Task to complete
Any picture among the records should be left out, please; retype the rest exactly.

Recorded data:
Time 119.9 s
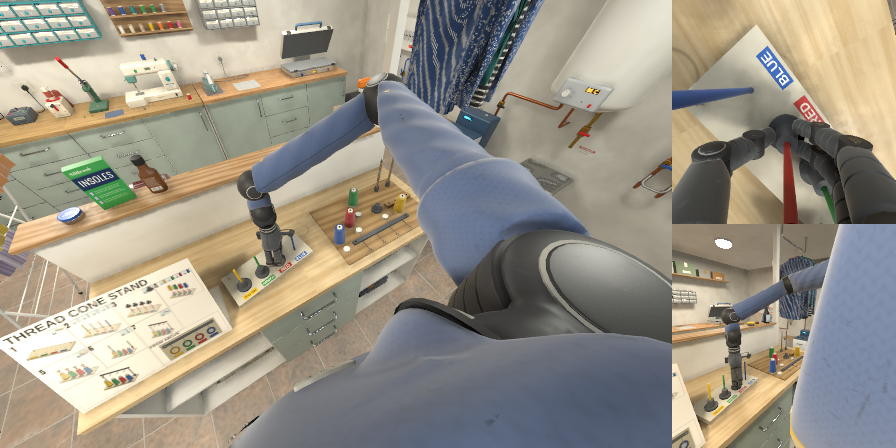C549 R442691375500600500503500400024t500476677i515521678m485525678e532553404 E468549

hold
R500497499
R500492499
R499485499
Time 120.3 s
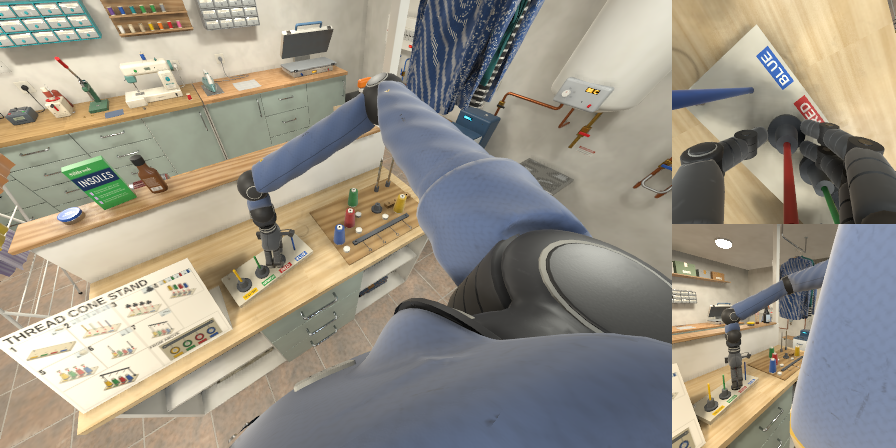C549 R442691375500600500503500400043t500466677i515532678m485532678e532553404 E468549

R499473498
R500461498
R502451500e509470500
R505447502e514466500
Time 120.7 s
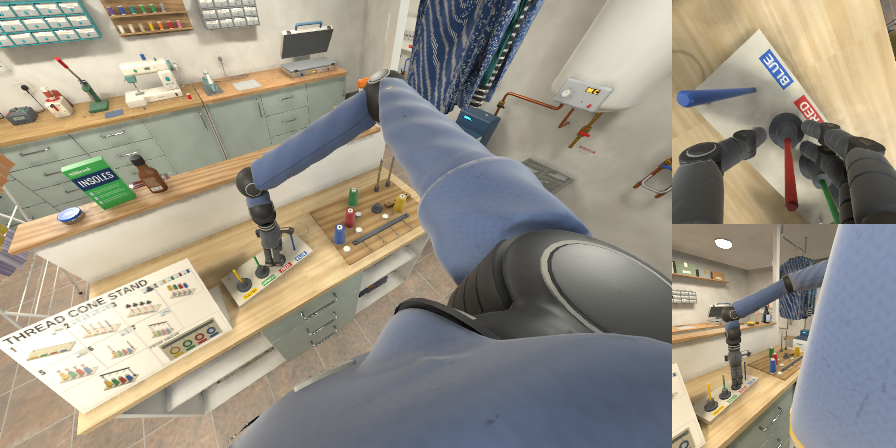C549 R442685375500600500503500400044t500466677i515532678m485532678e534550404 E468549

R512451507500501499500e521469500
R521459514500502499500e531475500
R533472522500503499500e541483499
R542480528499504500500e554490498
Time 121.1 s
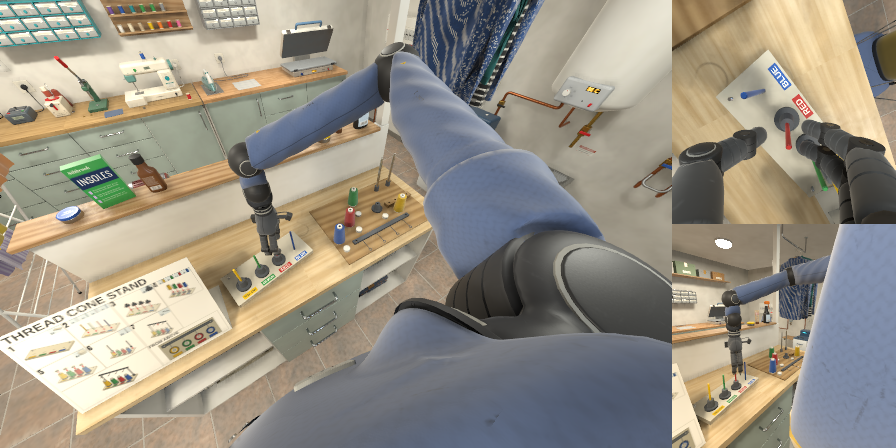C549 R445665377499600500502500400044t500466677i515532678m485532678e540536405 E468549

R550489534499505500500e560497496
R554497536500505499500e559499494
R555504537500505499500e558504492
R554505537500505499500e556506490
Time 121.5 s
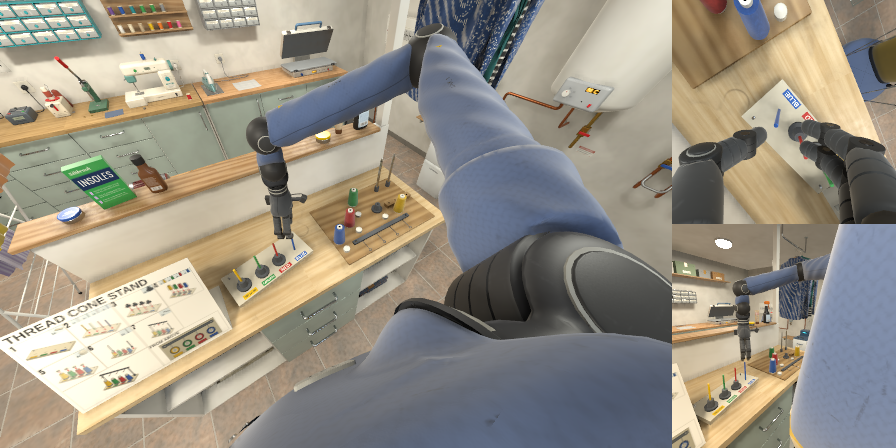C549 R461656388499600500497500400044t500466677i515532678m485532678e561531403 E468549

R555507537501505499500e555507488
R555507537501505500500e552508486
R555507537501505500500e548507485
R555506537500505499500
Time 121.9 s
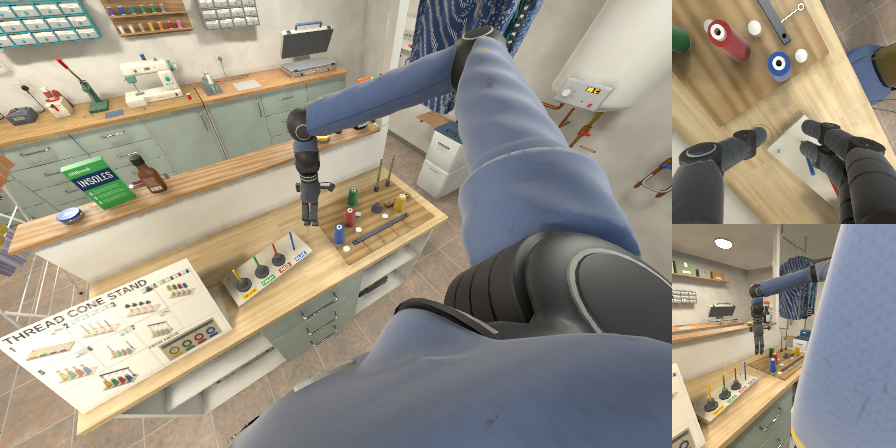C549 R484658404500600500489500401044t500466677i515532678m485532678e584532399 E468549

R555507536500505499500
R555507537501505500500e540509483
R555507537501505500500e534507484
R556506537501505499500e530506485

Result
Time 119.9 s
C549 R442691375500600500503500400024t500476677i515521678m485525678e532553404 E468549

hold
R500497499
R500492499
R499485499
Time 120.3 s
C549 R442691375500600500503500400043t500466677i515532678m485532678e532553404 E468549

R499473498
R500461498
R502451500e509470500
R505447502e514466500
Time 120.7 s
C549 R442685375500600500503500400044t500466677i515532678m485532678e534550404 E468549

R512451507500501499500e521469500
R521459514500502499500e531475500
R533472522500503499500e541483499
R542480528499504500500e554490498
Time 121.1 s
C549 R445665377499600500502500400044t500466677i515532678m485532678e540536405 E468549

R550489534499505500500e560497496
R554497536500505499500e559499494
R555504537500505499500e558504492
R554505537500505499500e556506490
Time 121.5 s
C549 R461656388499600500497500400044t500466677i515532678m485532678e561531403 E468549

R555507537501505499500e555507488
R555507537501505500500e552508486
R555507537501505500500e548507485
R555506537500505499500
Time 121.9 s
C549 R484658404500600500489500401044t500466677i515532678m485532678e584532399 E468549

R555507536500505499500
R555507537501505500500e540509483
R555507537501505500500e534507484
R556506537501505499500e530506485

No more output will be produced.